Their children in bed, the chores done, Amber Way and Michelle Manigo met on adjoining front porches to chat about their kids and exchange gossip making the rounds on South Pulaski Street. They parted just before 1 a.m., retiring to their neighboring rowhouses.

Less than 30 minutes later, half of the Southwest Baltimore block was in flames.

Way and her boyfriend rushed their daughters out the back door and into the street. There they saw neighbors who had also fled their homes. Manigo, seven months pregnant, and her two children weren't among them.

Way knew something was wrong. "They would've been right beside me," she said.

The 33-year-old and her sons, Tyquis Moore, 11, and Jaquis Manigo, 7, died in the fire that officials believe started in their house, 629 South Pulaski St. The fire then jumped from porch to porch, spreading up and down the block, leaving seven dwellings burned out and condemned and three others badly damaged.

Investigators had not determined a cause or source of the fire by Thursday evening, a spokesman for the Baltimore Fire Department said. They weren't sure if the rental property had smoke detectors, saying none were apparent but that they could have melted.

Hours after the fire, the street still cordoned off as firefighters doused the last embers smoldering on rooftops, relatives of Manigo and her husband, who escaped the fire, gathered around the corner.

The relatives sat on rowhouse steps, their heads buried in their hands. Others cried and held onto each other. None wanted to talk to reporters. But neighbors said they saw Manigo's husband, whose name was not given by officials, run down the street shouting "Where my babies at" as the fire spread.

All day Thursday, people who live in the Carrollton Ridge community said they were stunned, first at the speed of the fire, then at the heroic acts their neighbors performed. One fought his way past fire to alert an elderly couple. Another raced back inside his burning home for his child.

By afternoon, the firefighters were gone, replaced by city work crews maneuvering small bulldozers, scooping the rubble — blackened bedposts, charred picture frames, burned dolls — and piling it all into giant trash bins.

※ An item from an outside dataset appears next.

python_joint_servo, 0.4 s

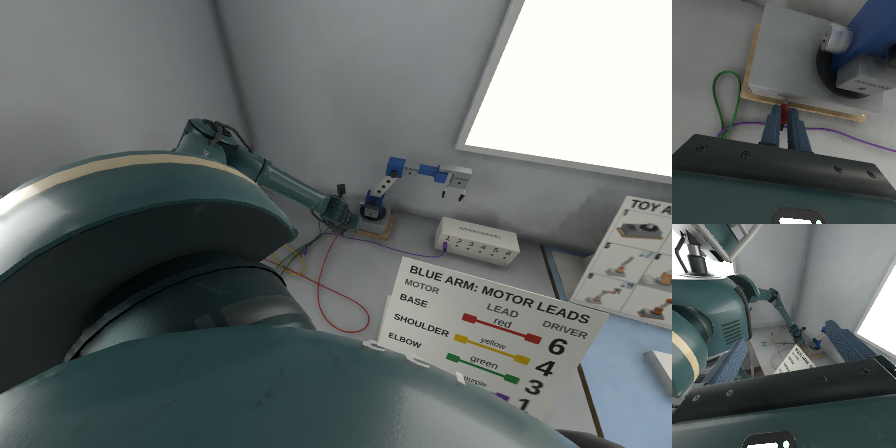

Tom Hubbard, who has lived in his house at 633 Pulaski St. for 45 of his 68 years, sat on the living room sofa, indifferent to the red "condemned" notice tacked to a porch railing. He ignored the rug soaked with water sprayed from fire hoses and watched his sons remove his damaged belongings.

"I've seen plenty of house fires in my time," said Hubbard, who was up watching a public television show on prostate cancer when he first smelled smoke. "But I've never seen anything like this."

Chief Kevin Cartwright, a Fire Department spokesman, said that several houses were ablaze when the first of nearly 100 firefighters arrived about 1:30 a.m. He said neighbors reported a possible fourth victim, and officials brought in a dog to search through debris, but no one was found.

The deaths bring the number of people killed in city fires this year to nine. Last year, 20 people died in fires in Baltimore, including six people from three generations of the same family who perished in a single fire in December on Homewood Avenue.

In Thursday's fire, nearly two dozen people were displaced and two firefighters suffered minor injuries.

City and state property tax records show the house where the fire started is owned by Gladys Onojobi. She could not be reached for comment. Records show she purchased the house in 2006 for $72,100. It is assessed at $15,000.

Records with the Housing Authority of Baltimore City show that inspectors issued a violation notice two days ago, Sept. 20, ordering the owner to repair a defective water pipe, bathtub and porch. Details were not available. A spokeswoman for the housing agency, Tania Baker, said the owner corrected another complaint in August — a defective door, ceiling and electrical fixtures.

Carrollton Ridge is a tight neighborhood beset by crime, though few homicides have occurred there in recent months. Two years ago, 5-year-old Raven Wyatt was struck in the head by a stray bullet, on Pulaski Street, three blocks from the fire.

The shooting reignited a debate about crime in the city and spurred efforts by a community group, the mayor and others to rid the streets of trash and tackle crime. Police held two community walks in the weeks after the shooting, complaining after one that few people who lived there joined in the show of force.